Of course I don't know why these weak cipher were added or why suddenly firefox 7x must make these connections. Just until now I was able to control firefox pretty well.

So what I am asking if it is possible to correct these issues?
Of course this is firefox issue, not Artix so if this problem is not correctable I understand it.

thank you

Re: firefox and firefox-esr

Reply #1
The only browser I know that makes 0 connections after some basic configuration is ungoogled-chromium. But here in arch you have to download the source (~800mb) and compile it, so it's a big no-go for me.

I never cared about the cypher, I use the latest firefox+ghacksuser.js+stevenblackhost+windscribevpn+umatrix and lesspass for passwords.

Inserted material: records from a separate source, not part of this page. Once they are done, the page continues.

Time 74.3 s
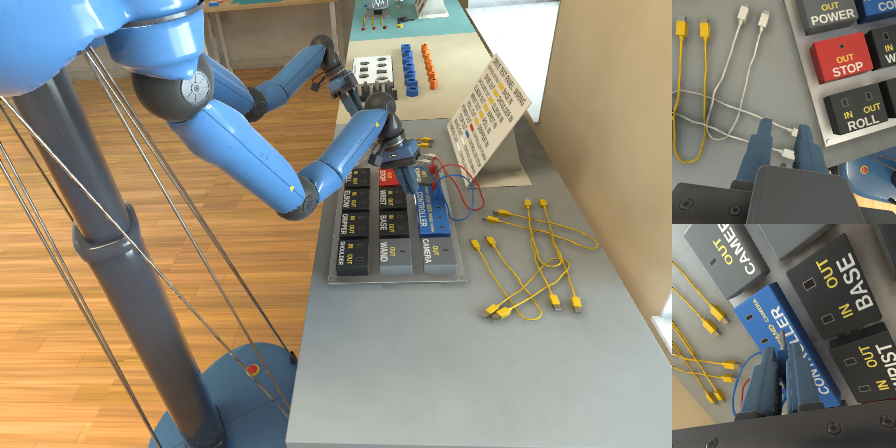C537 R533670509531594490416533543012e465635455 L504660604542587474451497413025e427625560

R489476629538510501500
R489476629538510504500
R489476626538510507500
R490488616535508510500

it seems that you can manually add it:
Code: [Select]
user_pref("security.ssl3.rsa_aes_128_gcm_sha256", false);
user_pref("security.ssl3.rsa_aes_256_gcm_sha384", false);
it worked for me according to the testpage.


------
edit: I just visited the link you posted. (https://forum.artixlinux.org/index.php/topic,1625.0.html) . In it, @Dudemanguy mentions that you can get ungoogled-chromium from a repository called "universe" which is not activated by default.
Which is very good news, firefox is too overkill for me.
The only disadvantage of ungoogled-chromium is that you have to install the extensions manually. A script can give you the url just by entering the id of the extension. Check the faq for the different methods of installing an extension.


Re: firefox and firefox-esr

Reply #2
Pale Moon doesn't seem to make any connections on start up (although it does on the unconfigured first run startup) and you can enable and disable various ciphers in about:config.
It looks like the weaker ciphers are there as a fallback and the stronger ones are used in preference, so presumably the default set up provides a good browsing experience, but for high security purposes I guess no connection is better than a weak one.

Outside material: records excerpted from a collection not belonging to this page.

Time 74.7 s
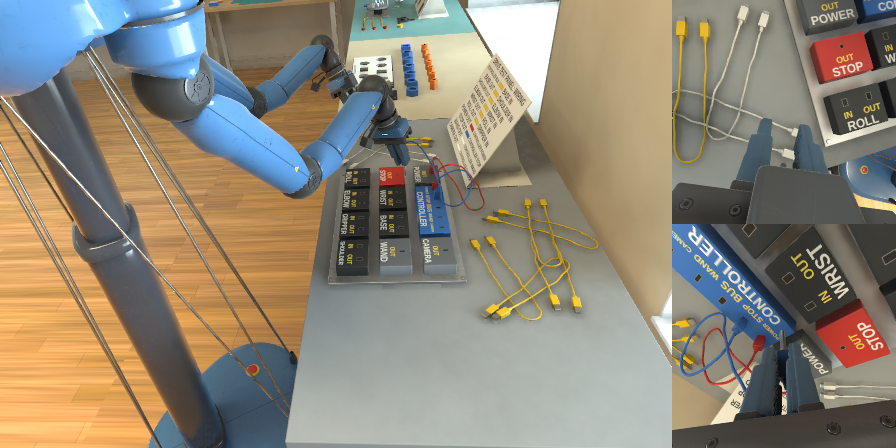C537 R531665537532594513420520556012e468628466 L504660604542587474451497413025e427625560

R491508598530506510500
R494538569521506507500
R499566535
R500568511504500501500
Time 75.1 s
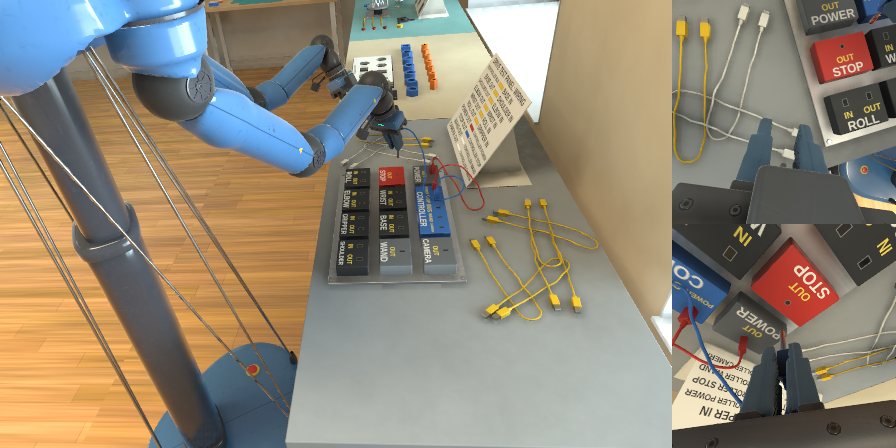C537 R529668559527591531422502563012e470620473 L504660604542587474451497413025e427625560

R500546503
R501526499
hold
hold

Re: firefox and firefox-esr

Reply #3
thank you both for responding.

Quote
user_pref("security.ssl3.rsa_aes_128_gcm_sha256", false);
user_pref("security.ssl3.rsa_aes_256_gcm_sha384", false);

fixed ciphers issue. These were hidden so that is why I was not able to disable them. Now it works.

I have firefox 68.11-esr (antiX) that does not make any auto connections after customization (about:config)

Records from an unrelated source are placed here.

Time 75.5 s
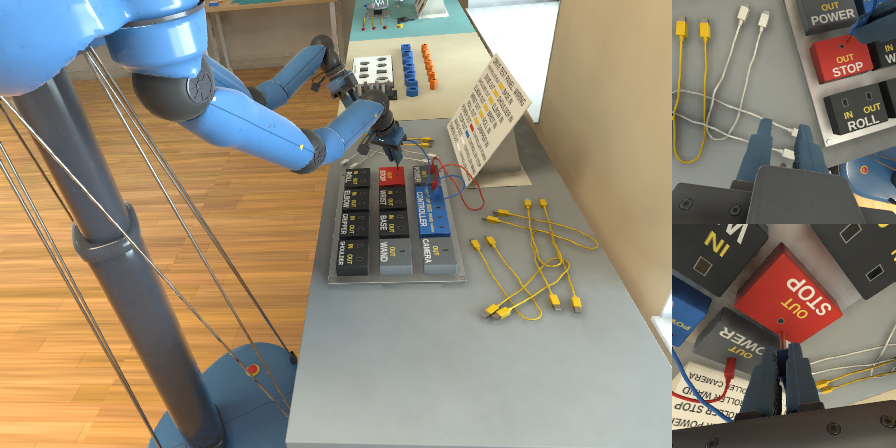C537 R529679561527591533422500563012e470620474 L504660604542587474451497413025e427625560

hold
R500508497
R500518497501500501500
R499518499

Only since 78/79 firefox started to make auto connections that I am not able to block. So I will use iptables for this.

I was using Pale Moon long time ago but it had a lot of issues then.

Never tried ungoogled-chromium. Maybe I will give a shot.

 

Re: firefox and firefox-esr

Reply #4
you have to build firefox with --disable-safe-browsing if you want to cut off all connections at startup, along with disabling any updates via about:config and all other url-based options there.  some people dont consider this 'safe' but i'm fine with it

Re: firefox and firefox-esr

Reply #5
you have to build firefox with --disable-safe-browsing if you want to cut off all connections at startup, along with disabling any updates via about:config and all other url-based options there.  some people dont consider this 'safe' but i'm fine with it

I have disabled safebrowsing and whatever updates in about:config. As I mentioned before, my customization worked in the case of firefox 68.11-esr, so I doubt that these connections are related fo safebrowsing. I suspect that this is related to services similar to normandy (telling firefox devs how I use browser). Whether this is hidden or hard coded I don't know.


Re: firefox and firefox-esr

Reply #7
Amazon and others provide CDN (Content Delivery Network) services to Mozilla. So that's reason why mozilla connect to amazon, google, edgecast, etc.